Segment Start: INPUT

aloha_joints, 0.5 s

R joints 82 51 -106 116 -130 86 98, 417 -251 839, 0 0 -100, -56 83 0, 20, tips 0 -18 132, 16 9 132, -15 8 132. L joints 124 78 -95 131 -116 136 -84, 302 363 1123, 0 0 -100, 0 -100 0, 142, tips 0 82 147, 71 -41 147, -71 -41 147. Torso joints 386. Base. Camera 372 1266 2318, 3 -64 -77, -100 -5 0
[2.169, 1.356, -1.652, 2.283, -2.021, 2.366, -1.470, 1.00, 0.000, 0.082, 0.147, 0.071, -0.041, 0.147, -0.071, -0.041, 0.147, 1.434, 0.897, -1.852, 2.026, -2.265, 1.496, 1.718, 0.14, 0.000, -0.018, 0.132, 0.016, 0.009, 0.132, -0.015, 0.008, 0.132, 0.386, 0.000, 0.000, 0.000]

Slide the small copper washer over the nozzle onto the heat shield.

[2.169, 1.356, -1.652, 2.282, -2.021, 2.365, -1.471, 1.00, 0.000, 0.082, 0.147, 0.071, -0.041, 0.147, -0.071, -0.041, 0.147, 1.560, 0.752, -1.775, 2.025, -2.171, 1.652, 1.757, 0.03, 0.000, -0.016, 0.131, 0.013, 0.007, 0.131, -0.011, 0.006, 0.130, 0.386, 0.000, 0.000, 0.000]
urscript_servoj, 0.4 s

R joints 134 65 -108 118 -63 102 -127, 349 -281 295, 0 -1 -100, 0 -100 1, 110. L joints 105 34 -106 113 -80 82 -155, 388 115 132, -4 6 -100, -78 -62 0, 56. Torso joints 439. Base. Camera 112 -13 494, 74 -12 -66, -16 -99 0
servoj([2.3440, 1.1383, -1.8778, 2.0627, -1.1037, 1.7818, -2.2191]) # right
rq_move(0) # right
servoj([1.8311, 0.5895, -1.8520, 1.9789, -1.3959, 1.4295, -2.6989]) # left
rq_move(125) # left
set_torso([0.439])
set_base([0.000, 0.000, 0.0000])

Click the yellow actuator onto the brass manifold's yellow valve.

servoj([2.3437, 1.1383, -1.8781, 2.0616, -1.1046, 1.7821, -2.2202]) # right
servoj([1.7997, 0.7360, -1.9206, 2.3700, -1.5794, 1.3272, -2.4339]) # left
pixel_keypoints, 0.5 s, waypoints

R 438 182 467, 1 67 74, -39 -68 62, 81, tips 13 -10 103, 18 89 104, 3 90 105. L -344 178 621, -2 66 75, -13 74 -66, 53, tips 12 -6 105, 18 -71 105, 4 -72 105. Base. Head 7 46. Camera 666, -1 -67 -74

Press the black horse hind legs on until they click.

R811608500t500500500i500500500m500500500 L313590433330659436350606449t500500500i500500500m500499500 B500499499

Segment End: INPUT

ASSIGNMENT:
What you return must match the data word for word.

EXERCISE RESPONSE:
aloha_joints, 0.5 s

R joints 82 51 -106 116 -130 86 98, 417 -251 839, 0 0 -100, -56 83 0, 20, tips 0 -18 132, 16 9 132, -15 8 132. L joints 124 78 -95 131 -116 136 -84, 302 363 1123, 0 0 -100, 0 -100 0, 142, tips 0 82 147, 71 -41 147, -71 -41 147. Torso joints 386. Base. Camera 372 1266 2318, 3 -64 -77, -100 -5 0
[2.169, 1.356, -1.652, 2.283, -2.021, 2.366, -1.470, 1.00, 0.000, 0.082, 0.147, 0.071, -0.041, 0.147, -0.071, -0.041, 0.147, 1.434, 0.897, -1.852, 2.026, -2.265, 1.496, 1.718, 0.14, 0.000, -0.018, 0.132, 0.016, 0.009, 0.132, -0.015, 0.008, 0.132, 0.386, 0.000, 0.000, 0.000]

Slide the small copper washer over the nozzle onto the heat shield.

[2.169, 1.356, -1.652, 2.282, -2.021, 2.365, -1.471, 1.00, 0.000, 0.082, 0.147, 0.071, -0.041, 0.147, -0.071, -0.041, 0.147, 1.560, 0.752, -1.775, 2.025, -2.171, 1.652, 1.757, 0.03, 0.000, -0.016, 0.131, 0.013, 0.007, 0.131, -0.011, 0.006, 0.130, 0.386, 0.000, 0.000, 0.000]
urscript_servoj, 0.4 s

R joints 134 65 -108 118 -63 102 -127, 349 -281 295, 0 -1 -100, 0 -100 1, 110. L joints 105 34 -106 113 -80 82 -155, 388 115 132, -4 6 -100, -78 -62 0, 56. Torso joints 439. Base. Camera 112 -13 494, 74 -12 -66, -16 -99 0
servoj([2.3440, 1.1383, -1.8778, 2.0627, -1.1037, 1.7818, -2.2191]) # right
rq_move(0) # right
servoj([1.8311, 0.5895, -1.8520, 1.9789, -1.3959, 1.4295, -2.6989]) # left
rq_move(125) # left
set_torso([0.439])
set_base([0.000, 0.000, 0.0000])

Click the yellow actuator onto the brass manifold's yellow valve.

servoj([2.3437, 1.1383, -1.8781, 2.0616, -1.1046, 1.7821, -2.2202]) # right
servoj([1.7997, 0.7360, -1.9206, 2.3700, -1.5794, 1.3272, -2.4339]) # left
pixel_keypoints, 0.5 s, waypoints

R 438 182 467, 1 67 74, -39 -68 62, 81, tips 13 -10 103, 18 89 104, 3 90 105. L -344 178 621, -2 66 75, -13 74 -66, 53, tips 12 -6 105, 18 -71 105, 4 -72 105. Base. Head 7 46. Camera 666, -1 -67 -74

Press the black horse hind legs on until they click.

R811608500t500500500i500500500m500500500 L313590433330659436350606449t500500500i500500500m500499500 B500499499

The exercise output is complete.